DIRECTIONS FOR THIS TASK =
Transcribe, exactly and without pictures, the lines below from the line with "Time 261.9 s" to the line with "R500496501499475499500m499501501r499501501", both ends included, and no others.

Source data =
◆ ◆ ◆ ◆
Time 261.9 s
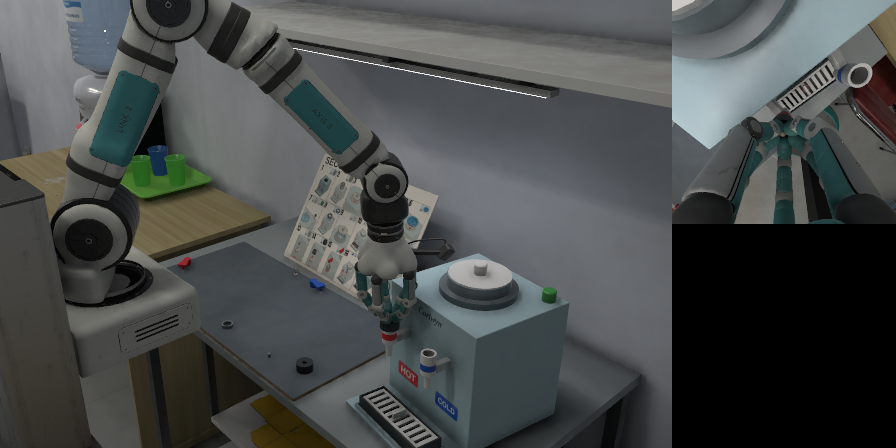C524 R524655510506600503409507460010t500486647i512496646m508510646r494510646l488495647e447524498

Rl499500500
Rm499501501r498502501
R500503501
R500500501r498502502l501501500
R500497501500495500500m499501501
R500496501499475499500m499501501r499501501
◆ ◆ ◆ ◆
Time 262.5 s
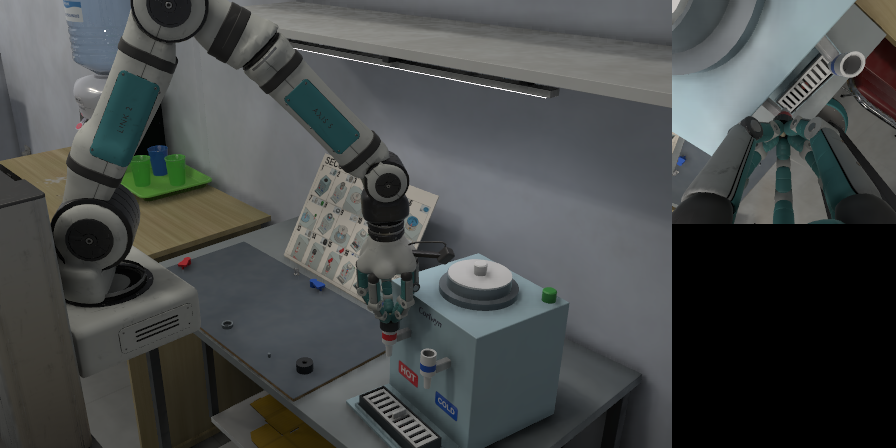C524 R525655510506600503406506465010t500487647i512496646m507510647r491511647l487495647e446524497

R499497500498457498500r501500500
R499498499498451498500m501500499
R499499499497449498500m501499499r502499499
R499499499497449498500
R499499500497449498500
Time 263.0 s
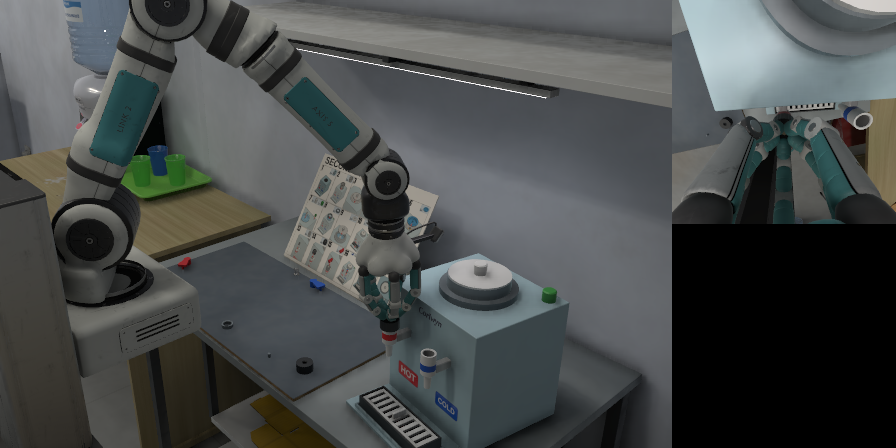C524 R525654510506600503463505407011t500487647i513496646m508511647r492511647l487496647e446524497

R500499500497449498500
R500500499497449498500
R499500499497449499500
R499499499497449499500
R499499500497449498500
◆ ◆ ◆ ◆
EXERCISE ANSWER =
Time 261.9 s
C524 R524655510506600503409507460010t500486647i512496646m508510646r494510646l488495647e447524498

Rl499500500
Rm499501501r498502501
R500503501
R500500501r498502502l501501500
R500497501500495500500m499501501
R500496501499475499500m499501501r499501501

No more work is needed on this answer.